NVIDIA GPU Operator with Google GKE

About Using the Operator with Google GKE
Prerequisites
Procedure
Next Steps
Related Information

About Using the Operator with Google GKE

You can use the NVIDIA GPU Operator with Google Kubernetes Engine (GKE), but you must use an operating system that is supported by the Operator.

By default, Google GKE configures nodes with the Container-Optimized OS with Containerd from Google. This operating system is not supported by the Operator.

To use a supported operating system, such as Ubuntu 22.04 or 20.04, configure your GKE cluster entirely with Ubuntu containerd nodes images or with a node pool that uses Ubuntu containerd node images.

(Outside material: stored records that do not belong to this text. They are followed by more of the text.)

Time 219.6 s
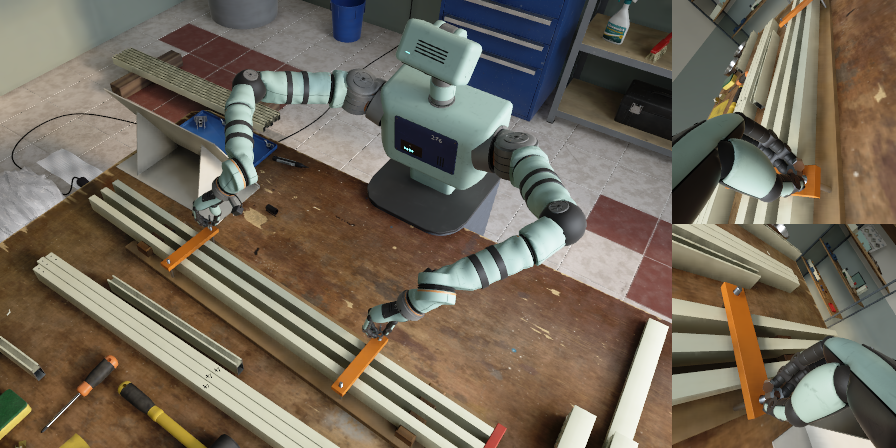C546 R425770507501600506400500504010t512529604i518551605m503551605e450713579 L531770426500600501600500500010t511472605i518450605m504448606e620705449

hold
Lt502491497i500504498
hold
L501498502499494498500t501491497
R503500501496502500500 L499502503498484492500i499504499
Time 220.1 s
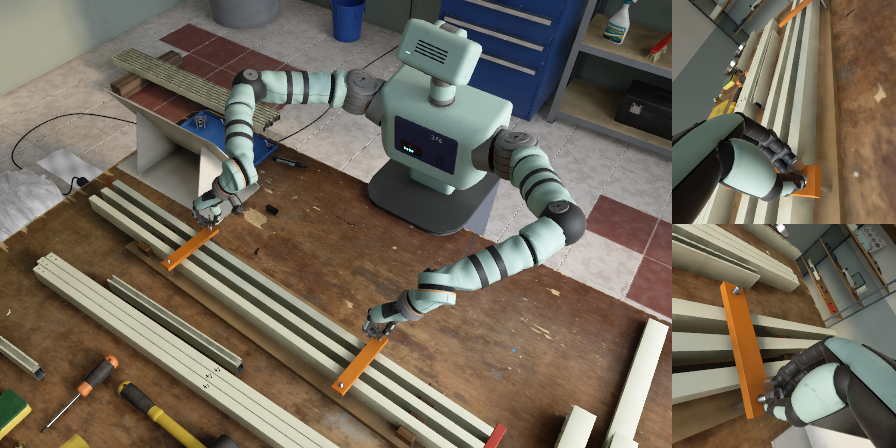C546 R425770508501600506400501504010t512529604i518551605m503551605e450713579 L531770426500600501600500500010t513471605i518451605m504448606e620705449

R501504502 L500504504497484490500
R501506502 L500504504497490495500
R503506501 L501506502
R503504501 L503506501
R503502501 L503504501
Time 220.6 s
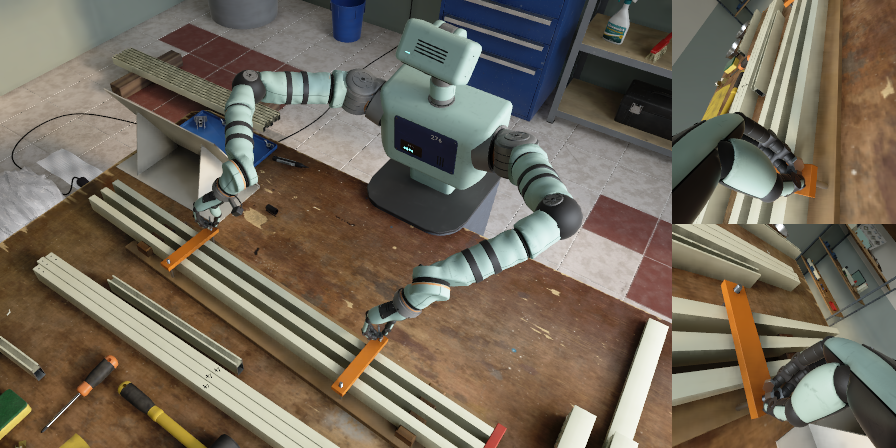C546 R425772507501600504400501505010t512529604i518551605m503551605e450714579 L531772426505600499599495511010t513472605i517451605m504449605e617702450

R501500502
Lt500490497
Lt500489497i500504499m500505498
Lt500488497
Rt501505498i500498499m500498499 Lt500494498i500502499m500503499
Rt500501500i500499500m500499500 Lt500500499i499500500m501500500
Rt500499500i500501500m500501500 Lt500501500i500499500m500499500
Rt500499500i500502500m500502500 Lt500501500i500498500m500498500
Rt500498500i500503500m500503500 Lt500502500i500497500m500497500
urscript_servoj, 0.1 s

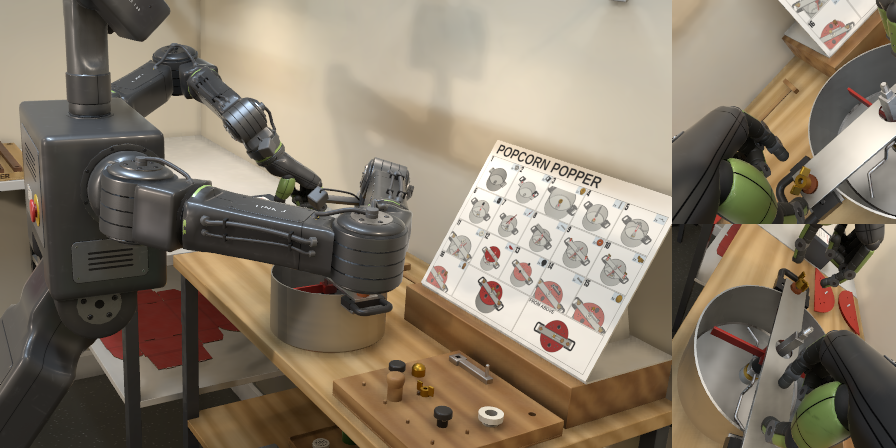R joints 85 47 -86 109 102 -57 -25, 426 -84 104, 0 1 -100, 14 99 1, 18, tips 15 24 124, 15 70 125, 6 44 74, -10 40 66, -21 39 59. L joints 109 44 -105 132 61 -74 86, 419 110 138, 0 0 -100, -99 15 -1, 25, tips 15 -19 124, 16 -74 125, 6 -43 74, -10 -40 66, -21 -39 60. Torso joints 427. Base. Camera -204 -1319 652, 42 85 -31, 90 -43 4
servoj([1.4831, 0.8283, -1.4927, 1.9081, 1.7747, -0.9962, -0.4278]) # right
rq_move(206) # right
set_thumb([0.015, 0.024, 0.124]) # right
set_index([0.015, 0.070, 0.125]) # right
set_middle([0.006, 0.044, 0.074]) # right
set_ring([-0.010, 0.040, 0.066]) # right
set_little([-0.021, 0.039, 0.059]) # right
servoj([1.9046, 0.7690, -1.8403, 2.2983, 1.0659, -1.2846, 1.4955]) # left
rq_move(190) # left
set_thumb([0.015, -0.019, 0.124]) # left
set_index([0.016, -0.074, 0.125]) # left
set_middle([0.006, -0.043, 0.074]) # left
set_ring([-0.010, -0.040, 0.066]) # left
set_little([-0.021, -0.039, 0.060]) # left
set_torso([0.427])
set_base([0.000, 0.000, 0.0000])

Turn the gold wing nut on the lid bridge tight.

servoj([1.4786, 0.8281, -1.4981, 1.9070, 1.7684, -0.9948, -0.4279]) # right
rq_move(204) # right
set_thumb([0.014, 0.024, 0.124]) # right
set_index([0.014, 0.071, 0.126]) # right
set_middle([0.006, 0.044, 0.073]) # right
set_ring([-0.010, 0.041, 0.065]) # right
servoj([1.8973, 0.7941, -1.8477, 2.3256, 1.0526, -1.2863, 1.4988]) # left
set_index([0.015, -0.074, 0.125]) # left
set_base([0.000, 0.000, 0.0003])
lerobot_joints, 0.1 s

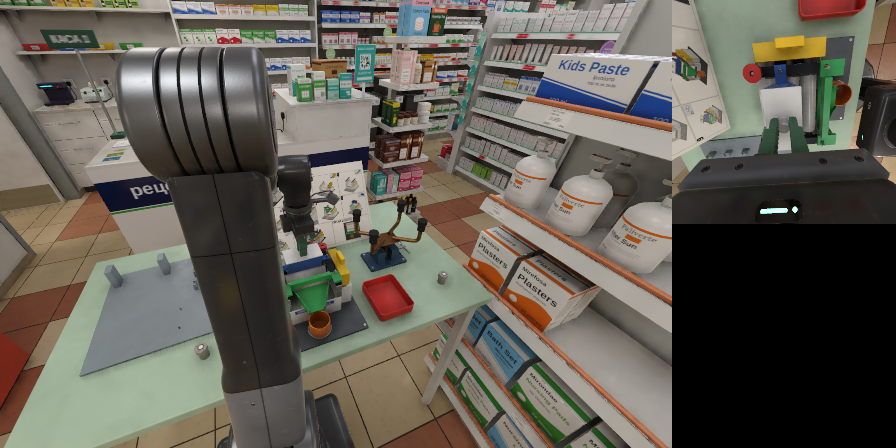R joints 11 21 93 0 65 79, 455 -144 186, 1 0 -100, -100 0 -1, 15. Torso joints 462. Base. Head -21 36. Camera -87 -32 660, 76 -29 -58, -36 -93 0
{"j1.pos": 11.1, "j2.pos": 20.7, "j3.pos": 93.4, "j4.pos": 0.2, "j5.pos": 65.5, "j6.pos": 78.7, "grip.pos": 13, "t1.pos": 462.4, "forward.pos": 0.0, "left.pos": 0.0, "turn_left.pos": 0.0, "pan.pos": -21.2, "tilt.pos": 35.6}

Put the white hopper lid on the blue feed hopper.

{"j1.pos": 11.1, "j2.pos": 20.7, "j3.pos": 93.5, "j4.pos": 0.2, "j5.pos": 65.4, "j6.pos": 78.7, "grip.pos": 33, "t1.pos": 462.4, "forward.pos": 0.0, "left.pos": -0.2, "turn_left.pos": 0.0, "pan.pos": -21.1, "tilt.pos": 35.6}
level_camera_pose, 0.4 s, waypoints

By selecting a supported operating system rather than Container-Optimized OS with Containerd, you can customize which NVIDIA software components are installed by the GPU Operator at deployment time. For example, the Operator can deploy GPU driver containers and use the Operator to manage the lifecycle of the NVIDIA software components.

Prerequisites

You installed and initialized the Google Cloud CLI. Refer to gcloud CLI overview in the Google Cloud documentation.
You have a Google Cloud project to use for your GKE cluster. Refer to Creating and managing projects in the Google Cloud documentation.
You have the project ID for your Google Cloud project. Refer to Identifying projects in the Google Cloud documentation.
You know the machine type for the node pool and that the machine type is supported in your region and zone. Refer to GPU platforms in the Google Cloud documentation.

Procedure

Perform the following steps to create a GKE cluster with the gcloud CLI. The steps create the cluster with a node pool that uses a Ubuntu and containerd node image.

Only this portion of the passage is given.